Synopses & Reviews
The first English translation of the classic sixteenth-century Spanish love poem of the soul and its commentary by a spiritual seeker outside of the Church.
When prayers go dry on the tongue, and any sense of God in the world is lost, it seems the spiritual seeker has nowhere to turn. This is the dark night of the soul that the great sixteenth-century saint John of the Cross experienced when he could no longer feel God's presence and when prayer and spiritual practice no longer inspired him.
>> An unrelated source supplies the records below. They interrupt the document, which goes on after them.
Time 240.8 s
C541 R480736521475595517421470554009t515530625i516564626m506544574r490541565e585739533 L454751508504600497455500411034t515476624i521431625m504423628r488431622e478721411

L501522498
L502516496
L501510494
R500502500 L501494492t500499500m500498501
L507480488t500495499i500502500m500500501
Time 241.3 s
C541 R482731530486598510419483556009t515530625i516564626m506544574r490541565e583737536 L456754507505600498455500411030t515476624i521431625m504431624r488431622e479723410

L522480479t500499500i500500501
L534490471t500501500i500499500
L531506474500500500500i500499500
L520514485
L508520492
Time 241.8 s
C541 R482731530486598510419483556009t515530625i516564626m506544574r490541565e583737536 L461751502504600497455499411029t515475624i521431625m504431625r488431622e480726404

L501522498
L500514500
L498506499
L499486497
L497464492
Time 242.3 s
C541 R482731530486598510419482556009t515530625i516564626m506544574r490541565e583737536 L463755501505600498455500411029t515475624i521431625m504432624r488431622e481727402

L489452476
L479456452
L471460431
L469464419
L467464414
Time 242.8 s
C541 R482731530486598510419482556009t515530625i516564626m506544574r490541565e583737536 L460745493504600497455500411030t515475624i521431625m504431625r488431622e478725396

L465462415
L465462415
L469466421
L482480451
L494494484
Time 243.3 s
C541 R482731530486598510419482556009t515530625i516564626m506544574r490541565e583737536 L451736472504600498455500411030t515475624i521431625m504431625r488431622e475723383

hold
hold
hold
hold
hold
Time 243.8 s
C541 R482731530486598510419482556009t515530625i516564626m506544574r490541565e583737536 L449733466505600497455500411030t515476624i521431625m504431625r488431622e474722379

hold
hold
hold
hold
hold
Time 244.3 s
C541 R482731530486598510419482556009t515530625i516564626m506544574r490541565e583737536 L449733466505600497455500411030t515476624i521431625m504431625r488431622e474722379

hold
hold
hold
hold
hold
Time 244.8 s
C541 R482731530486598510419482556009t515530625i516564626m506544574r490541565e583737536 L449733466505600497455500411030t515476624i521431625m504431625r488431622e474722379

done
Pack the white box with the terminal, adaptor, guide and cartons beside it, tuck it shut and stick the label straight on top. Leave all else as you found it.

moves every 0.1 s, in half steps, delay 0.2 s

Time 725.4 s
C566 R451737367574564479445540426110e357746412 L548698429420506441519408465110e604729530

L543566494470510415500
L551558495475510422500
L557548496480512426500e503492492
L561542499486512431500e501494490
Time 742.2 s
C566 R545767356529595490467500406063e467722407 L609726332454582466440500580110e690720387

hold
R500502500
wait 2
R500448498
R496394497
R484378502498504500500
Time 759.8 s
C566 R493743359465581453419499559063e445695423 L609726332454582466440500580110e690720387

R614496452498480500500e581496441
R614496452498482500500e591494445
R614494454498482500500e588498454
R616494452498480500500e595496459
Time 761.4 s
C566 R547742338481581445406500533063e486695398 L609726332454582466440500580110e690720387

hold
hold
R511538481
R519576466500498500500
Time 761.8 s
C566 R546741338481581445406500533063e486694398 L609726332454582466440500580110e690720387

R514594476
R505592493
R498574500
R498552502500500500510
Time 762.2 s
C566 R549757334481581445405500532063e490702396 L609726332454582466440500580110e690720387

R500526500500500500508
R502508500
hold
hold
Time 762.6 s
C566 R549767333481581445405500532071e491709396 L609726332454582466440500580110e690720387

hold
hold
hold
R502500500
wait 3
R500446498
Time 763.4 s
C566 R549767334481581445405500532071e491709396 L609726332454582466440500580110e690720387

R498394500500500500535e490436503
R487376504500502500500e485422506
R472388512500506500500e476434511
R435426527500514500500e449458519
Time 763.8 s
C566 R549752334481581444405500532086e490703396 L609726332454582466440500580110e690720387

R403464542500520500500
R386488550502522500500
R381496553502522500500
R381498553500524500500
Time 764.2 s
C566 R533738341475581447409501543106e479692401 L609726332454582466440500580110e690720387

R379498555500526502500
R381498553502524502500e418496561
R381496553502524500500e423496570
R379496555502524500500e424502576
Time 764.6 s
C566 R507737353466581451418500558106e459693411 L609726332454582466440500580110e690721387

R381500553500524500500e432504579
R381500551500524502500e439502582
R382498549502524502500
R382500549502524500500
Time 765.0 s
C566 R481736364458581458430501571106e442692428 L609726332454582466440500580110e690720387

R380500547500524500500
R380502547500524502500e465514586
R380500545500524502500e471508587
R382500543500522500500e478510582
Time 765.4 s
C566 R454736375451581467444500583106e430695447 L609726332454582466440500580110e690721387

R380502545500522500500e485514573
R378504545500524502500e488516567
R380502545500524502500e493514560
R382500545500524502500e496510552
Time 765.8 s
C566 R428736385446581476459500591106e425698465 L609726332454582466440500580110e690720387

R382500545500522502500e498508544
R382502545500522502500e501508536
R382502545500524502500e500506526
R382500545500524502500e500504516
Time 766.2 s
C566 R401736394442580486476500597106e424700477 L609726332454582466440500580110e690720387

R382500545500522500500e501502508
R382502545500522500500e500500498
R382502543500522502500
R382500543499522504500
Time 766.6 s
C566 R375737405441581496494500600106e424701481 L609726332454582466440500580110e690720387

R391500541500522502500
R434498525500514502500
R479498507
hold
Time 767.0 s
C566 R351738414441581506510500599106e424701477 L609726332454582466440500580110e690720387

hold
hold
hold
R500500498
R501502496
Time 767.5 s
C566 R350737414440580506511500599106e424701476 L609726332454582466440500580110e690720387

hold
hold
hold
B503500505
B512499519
The poem he wrote while in prison, on a scroll smuggled to him by one of his guards, has never been translated complete with his later commentary by anyone outside the Catholic church. Mirabai Starr brings this work to the twenty-first century in a brilliant and beautiful rendering.
Synopsis
When prayers go dry on the tongue, and any sense of God in the world is lost--this is the dark night of the soul described by the great 16th-century St. John of the Cross. Written in prison, his text, for the first time, is now translated by a spiritual seeker outside the Church.
About the Author
Mirabai Starr,, who has studied Buddhism, Hinduism, and Judaism, brings the seeker's sensibility to Dark Night of the Soul. She is a published writer of fiction and essays and is adjunct professor of philosophy, religious studies, and Spanish at the University of New Mexico at Taos. She has been studying St. John of the Cross's text for more than twenty years.